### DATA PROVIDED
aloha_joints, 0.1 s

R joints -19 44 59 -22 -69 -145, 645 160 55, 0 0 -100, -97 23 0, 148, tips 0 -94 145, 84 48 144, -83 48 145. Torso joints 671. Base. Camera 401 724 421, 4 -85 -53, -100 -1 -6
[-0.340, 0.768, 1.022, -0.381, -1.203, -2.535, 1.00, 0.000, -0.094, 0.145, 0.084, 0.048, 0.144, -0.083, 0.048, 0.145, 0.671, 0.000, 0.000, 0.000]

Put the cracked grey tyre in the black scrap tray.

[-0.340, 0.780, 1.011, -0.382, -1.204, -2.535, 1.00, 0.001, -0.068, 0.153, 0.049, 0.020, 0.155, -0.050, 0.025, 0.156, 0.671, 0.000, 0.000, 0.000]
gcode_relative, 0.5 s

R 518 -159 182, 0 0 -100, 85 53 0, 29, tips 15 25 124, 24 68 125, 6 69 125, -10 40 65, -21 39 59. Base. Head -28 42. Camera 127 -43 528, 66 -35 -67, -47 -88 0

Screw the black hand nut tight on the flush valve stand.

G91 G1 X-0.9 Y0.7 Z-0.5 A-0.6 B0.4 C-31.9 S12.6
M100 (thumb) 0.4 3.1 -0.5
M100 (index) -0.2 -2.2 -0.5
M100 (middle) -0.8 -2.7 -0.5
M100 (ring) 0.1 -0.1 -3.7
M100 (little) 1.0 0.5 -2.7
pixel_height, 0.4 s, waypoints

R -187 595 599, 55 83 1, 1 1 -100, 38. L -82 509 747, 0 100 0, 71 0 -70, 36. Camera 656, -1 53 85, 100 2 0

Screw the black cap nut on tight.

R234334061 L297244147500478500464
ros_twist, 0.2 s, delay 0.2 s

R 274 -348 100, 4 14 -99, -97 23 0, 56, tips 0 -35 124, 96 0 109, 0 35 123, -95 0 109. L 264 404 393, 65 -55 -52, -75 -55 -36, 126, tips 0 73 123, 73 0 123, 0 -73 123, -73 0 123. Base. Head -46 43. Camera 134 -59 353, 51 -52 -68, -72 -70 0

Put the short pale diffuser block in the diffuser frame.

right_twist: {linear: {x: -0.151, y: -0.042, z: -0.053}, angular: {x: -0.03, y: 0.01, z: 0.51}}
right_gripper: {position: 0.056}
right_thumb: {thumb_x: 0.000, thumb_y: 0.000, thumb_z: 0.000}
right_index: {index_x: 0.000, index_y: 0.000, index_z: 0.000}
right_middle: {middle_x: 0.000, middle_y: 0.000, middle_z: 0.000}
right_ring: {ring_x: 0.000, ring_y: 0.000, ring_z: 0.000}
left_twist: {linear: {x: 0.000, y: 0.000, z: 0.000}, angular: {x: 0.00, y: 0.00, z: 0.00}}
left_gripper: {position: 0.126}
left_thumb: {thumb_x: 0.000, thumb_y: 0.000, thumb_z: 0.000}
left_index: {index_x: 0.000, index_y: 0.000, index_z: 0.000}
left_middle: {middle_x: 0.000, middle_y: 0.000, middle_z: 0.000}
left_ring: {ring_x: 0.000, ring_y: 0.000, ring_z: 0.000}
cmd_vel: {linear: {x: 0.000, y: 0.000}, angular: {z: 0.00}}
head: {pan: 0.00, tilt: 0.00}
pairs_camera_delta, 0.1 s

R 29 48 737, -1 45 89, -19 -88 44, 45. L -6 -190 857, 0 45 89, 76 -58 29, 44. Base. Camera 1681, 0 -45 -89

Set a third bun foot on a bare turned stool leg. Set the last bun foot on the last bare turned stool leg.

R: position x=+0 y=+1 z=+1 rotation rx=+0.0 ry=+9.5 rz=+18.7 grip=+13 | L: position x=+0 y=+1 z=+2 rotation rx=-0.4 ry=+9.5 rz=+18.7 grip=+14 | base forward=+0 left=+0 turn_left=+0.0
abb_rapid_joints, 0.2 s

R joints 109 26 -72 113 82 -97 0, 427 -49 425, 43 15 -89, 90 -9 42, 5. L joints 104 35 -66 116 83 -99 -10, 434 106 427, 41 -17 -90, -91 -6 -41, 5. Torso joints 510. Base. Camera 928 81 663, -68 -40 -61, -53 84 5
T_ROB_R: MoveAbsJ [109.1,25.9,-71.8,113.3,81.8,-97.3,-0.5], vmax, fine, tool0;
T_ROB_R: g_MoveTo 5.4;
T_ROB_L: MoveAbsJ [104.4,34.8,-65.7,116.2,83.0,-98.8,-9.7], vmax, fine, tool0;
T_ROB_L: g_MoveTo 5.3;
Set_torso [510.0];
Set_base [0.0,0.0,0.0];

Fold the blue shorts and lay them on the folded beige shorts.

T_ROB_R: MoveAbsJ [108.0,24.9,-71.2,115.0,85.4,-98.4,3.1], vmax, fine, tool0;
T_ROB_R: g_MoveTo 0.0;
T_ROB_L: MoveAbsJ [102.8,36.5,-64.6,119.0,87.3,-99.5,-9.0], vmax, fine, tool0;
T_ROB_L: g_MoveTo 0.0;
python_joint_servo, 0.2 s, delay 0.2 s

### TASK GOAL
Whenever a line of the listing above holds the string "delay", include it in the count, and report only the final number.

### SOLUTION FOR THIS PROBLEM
2